Here's how to monitor the most fundamental aspect of engagement with feedback - whether or not they have looked at it.

Choose one of your Turnitin or Moodle assignments with a feedback release date in the future (ideally before Easter) and where markers are providing feedback within Turnitin or Moodle.

In your diary, make a note to check it one day, one week and one month after the feedback release date.

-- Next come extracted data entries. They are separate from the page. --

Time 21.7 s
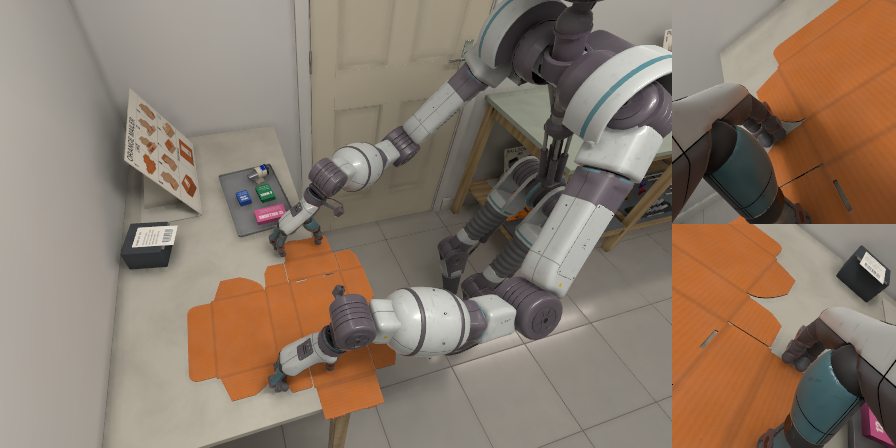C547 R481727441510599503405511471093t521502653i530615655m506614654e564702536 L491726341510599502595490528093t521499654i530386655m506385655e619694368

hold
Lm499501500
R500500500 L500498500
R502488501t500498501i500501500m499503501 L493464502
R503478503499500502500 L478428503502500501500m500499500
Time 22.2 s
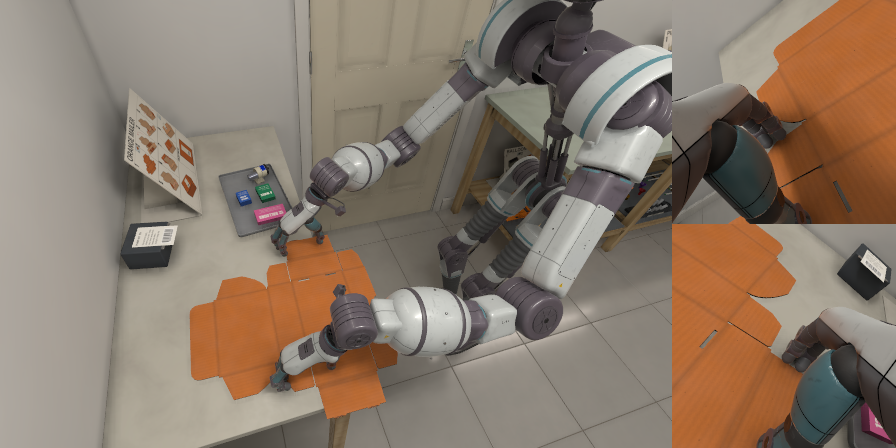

On each date, check according to the instructions below. Record the data somewhere so you can find it again. It will also help to make a note of the size of the cohort, and how they received notice that feedback was available, and support with what to do with it. You can use this data as a benchmark and compare future cohorts with it.

Turnitin

  1. Go to the Moodle area containing that assignment
  2. Click the link to the Turnitin assignment.
  3. Click the Submission inbox tab.
  4. Show all, if necessary.
  5. Page-down, counting the number of students who have looked at feedback.
  6. You can check the number of submissions at a glance by clicking the link to Assignments (Turnitin) which may be in Navigation bar (you can also view this summary by enabling the Activities block on your Moodle area front page, and then clicking on its Turnitin link).
  7. Note anything else of interest.

Moodle Assignment

This is less sophisticated reporting than Turnitin's, in that it doesn't depend on students remaining on the feedback page for more than 30 seconds. However, it does show that they visited the part of Moodle where the feedback was posted. By taking a sample of students who did visit that part and seeing how long they remained on that page before their next movement, we can speculate (and then triangulate by asking students, if we're that way inclined).

 

  1. Go to the Moodle area containing that assignment.
  2. Click the link to the Moodle assignment.
  3. In its Settings (context menu which displays in a side block) click Logs; the logs for the assignment display.
  4. You can filter All Days to the day you want to look at.
  5. You can filter All Actions to just View.
  6. Rather than Display on page, you can download as a spreadsheet; this allows you to eliminate any staff members from the records.
  7. You can check the number of submissions at a glance by enabling the Activities block on your Moodle area front page, and then clicking on its Assignments link.